Seasonal Affective Disorder

Overview of Seasonal Affective Disorder

Seasonal Affective Disorder

Seasonal affective disorder, or SAD, is a type of depression that occurs during the fall and winter months. People with SAD feel a lot of the symptoms of depression during these times of the year, and they usually get better when the seasons change.

The brain reacts to less sunlight by producing chemicals that affect your sleep-wake cycles, energy and mood. These chemicals include melatonin and serotonin.

Facts about seasonal affective disorder

  • Many people experience symptoms of depression in the fall and winter when days are short and nights are dark. This is called seasonal affective disorder, or SAD for short.
  • While the causes of SAD are not entirely known, researchers believe it is related to changes in circadian rhythms and lack of sunlight.
  • Symptoms of SAD may include feeling hopeless, irritable, or depressed; sleep problems; weight gain; trouble concentrating, and withdrawal from social activities.
  • SAD is more common in women than men, and can be associated with other mental health problems such as substance abuse and suicidal thoughts.

If you suspect you or a loved one might have SAD, contact your doctor for an evaluation and possible treatment options.

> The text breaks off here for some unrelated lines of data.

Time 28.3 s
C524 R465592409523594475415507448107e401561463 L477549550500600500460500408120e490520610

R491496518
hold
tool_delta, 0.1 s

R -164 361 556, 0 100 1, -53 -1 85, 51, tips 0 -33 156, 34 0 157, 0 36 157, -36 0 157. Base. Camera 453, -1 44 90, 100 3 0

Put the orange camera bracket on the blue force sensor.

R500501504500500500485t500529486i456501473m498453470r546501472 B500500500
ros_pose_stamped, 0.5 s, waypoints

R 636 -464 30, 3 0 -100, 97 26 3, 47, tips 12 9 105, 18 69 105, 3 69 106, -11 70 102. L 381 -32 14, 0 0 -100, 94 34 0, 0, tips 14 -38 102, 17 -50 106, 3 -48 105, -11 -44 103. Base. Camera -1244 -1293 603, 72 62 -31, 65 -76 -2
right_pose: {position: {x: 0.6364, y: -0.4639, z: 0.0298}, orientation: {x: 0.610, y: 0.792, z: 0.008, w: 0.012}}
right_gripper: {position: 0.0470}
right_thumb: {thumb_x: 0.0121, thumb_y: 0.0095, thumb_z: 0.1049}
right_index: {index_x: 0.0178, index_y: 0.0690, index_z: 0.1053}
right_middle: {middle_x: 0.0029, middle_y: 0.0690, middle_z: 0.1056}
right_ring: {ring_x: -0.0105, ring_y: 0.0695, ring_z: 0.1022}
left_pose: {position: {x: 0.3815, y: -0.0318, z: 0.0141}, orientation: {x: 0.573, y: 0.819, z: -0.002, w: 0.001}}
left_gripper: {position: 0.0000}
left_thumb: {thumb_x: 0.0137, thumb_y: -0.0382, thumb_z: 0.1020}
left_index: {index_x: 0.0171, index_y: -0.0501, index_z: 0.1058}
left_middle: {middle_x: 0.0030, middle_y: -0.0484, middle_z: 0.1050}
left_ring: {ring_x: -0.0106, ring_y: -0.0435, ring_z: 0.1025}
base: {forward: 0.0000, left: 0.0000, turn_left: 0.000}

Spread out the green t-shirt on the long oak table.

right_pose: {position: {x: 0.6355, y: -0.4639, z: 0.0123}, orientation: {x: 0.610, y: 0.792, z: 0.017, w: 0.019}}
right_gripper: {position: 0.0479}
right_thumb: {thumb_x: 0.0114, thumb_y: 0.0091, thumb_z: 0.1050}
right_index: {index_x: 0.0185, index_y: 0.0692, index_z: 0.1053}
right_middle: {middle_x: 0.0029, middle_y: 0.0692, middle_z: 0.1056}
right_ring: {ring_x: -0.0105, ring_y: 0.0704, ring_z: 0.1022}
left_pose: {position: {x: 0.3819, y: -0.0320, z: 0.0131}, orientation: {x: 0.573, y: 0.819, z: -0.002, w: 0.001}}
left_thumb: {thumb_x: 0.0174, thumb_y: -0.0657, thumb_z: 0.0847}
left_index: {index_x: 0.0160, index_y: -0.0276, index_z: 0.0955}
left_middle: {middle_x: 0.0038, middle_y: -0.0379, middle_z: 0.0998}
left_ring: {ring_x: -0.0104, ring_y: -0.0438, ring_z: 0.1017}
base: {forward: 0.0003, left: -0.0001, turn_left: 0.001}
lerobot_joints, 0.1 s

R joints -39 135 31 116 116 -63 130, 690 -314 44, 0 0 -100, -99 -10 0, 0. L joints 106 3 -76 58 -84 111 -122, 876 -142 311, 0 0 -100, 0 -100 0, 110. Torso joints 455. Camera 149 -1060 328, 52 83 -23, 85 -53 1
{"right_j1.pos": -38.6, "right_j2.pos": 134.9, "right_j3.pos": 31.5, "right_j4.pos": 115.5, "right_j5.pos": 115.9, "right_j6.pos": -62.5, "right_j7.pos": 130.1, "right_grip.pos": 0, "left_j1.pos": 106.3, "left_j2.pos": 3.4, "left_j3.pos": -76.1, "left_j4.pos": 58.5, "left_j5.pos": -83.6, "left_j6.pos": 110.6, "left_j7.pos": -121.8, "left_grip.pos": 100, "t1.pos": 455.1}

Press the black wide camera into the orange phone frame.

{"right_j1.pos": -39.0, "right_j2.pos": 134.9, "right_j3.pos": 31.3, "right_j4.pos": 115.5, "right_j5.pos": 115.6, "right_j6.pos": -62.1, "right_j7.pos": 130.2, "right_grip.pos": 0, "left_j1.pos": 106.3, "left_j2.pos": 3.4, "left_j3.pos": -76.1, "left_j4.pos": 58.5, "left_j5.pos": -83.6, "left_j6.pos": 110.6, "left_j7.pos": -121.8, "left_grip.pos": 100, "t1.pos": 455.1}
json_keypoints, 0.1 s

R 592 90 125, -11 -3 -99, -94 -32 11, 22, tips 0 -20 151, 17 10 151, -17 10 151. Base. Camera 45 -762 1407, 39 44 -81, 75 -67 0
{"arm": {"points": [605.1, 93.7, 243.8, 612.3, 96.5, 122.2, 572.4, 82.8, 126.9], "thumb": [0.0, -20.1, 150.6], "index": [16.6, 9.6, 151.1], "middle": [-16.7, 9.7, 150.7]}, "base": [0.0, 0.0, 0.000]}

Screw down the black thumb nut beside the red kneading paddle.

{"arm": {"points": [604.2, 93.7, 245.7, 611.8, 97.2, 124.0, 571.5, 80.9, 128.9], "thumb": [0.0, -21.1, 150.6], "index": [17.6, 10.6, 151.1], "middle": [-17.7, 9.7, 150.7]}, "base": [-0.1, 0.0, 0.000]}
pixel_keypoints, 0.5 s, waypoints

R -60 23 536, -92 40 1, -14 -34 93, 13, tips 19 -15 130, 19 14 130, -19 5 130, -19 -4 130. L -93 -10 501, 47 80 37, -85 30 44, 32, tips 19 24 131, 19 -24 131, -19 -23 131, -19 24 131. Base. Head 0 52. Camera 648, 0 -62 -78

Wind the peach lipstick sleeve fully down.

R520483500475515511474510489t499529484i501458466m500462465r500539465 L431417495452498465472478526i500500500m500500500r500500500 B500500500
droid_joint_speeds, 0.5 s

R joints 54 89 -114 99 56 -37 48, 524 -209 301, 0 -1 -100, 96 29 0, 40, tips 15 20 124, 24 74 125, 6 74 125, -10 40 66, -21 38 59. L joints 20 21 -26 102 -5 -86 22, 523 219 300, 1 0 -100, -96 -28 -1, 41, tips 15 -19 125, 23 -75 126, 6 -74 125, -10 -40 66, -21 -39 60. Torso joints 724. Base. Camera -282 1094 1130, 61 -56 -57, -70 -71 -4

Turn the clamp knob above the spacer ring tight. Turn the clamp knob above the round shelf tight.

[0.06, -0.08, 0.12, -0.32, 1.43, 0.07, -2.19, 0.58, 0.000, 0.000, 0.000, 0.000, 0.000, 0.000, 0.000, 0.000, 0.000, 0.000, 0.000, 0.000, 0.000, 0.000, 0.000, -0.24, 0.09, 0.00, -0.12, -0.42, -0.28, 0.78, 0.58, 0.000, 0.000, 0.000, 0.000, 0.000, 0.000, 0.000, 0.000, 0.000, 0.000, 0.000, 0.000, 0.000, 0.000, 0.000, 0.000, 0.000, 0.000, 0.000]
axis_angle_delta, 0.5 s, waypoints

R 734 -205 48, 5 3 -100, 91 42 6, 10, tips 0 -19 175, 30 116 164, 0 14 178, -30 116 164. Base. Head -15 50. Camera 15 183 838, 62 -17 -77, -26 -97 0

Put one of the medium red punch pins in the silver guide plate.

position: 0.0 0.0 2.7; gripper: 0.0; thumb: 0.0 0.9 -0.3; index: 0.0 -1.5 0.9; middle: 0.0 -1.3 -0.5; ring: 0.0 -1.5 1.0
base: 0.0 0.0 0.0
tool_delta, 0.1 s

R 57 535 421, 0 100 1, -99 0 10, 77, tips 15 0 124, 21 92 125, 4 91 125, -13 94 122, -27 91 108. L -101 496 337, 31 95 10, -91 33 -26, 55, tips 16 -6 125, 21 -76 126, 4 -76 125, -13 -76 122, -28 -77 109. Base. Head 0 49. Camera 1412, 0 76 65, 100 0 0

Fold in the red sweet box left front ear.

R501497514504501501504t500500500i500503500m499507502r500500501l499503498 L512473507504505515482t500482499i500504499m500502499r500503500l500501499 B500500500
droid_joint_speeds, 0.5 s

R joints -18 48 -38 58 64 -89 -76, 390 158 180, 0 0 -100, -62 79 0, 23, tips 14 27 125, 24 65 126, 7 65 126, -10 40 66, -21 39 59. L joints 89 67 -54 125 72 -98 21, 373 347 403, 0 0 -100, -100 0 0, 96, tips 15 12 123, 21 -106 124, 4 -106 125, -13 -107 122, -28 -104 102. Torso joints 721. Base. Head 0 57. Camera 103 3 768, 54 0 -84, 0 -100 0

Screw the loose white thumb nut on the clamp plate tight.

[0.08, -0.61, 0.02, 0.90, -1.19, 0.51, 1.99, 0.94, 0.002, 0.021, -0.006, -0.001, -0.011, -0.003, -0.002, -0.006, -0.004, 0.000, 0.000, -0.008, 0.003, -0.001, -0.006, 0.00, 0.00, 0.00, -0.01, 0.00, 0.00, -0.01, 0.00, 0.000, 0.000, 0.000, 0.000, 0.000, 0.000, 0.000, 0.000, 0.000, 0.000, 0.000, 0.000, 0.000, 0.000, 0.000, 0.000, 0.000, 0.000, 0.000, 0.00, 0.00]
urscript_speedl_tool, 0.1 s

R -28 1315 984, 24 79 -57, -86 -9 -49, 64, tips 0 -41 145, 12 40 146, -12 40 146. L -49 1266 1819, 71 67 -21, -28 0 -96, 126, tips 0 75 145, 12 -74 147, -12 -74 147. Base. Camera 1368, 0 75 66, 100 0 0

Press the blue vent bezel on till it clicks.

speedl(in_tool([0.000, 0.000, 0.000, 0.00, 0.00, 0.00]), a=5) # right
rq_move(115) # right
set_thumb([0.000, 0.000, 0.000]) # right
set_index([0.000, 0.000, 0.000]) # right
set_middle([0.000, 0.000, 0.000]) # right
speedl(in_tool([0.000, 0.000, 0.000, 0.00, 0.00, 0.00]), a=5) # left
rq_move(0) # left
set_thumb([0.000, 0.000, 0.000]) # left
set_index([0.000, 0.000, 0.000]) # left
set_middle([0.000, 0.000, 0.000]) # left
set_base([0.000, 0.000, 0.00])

symptoms of seasonal affective disorder

  • The most common symptoms of (SAD) are sadness, low energy, and sleep problems.
  • People with this condition may also have changes in appetite, a loss of interest in normal activities, and difficulty concentrating.
  • If you have signs and symptoms of depression, such as low energy,
  • big changes in your eating or sleeping habits,
  • feelings of hopelessness, or thinking about suicide,

Your health care provider will compare your physical exam and medical history to diagnostic criteria.

A drop in serotonin, the brain chemical that helps regulate mood, may play a role in this type of depression. It might also be caused by vitamin D deficiency, which is more common in winter because sunlight helps your body make the hormone that boosts serotonin levels.

Symptoms of SAD can be treated with antidepressants, psychotherapy and light therapy. Your therapist might also recommend a combination of treatment options.

diagnoses of seasonal affective disorder

Seasonal affective disorder is a type of depression. It is a subtype of major depressive disorder and bipolar disorder.

If you are diagnosed with seasonal affective disorder, treatment usually includes talk therapy, light therapy, medication, and lifestyle changes. Medication and other treatments may not cure the condition, but they can help you feel better.

treatment of SAD

If you have seasonal affective disorder, your doctor can help you find the right treatment. Your GP may recommend using a combination of treatments, such as talking therapies, medication or light therapy.

Symptoms of seasonal affective disorder usually start in fall or winter and last through spring. They can be severe enough to make it difficult to function normally.

The condition is thought to be caused by a change in your brain’s response to less sunlight during the fall and winter. It affects the two chemicals in your brain that regulate sleep-wake cycles, energy and mood — melatonin and serotonin.

Treatment options for SAD include antidepressants, cognitive behavioral therapy (CBT) and light therapy. You can also try things like exercising, eating a balanced diet and taking vitamins and supplements.


If you’re feeling a little more melancholy, sluggish, or depressed during certain seasons of the year, it may be worth talking to your doctor. If you experience feelings of sadness, fatigue, or irritability each year, that’s likely a sign of seasonal affective disorder (SAD).

Most people who have SAD start feeling symptoms in late fall and get worse through the winter. The decrease in sunlight in the winter disrupts your body’s natural clock, which can trigger depression. It also interferes with your level of serotonin and melatonin, which are brain chemicals that help regulate sleep and mood.

Resources and References: Mind, WebMD, Healthdirect, Johns Hopkins Medicine, Mayo Clinic.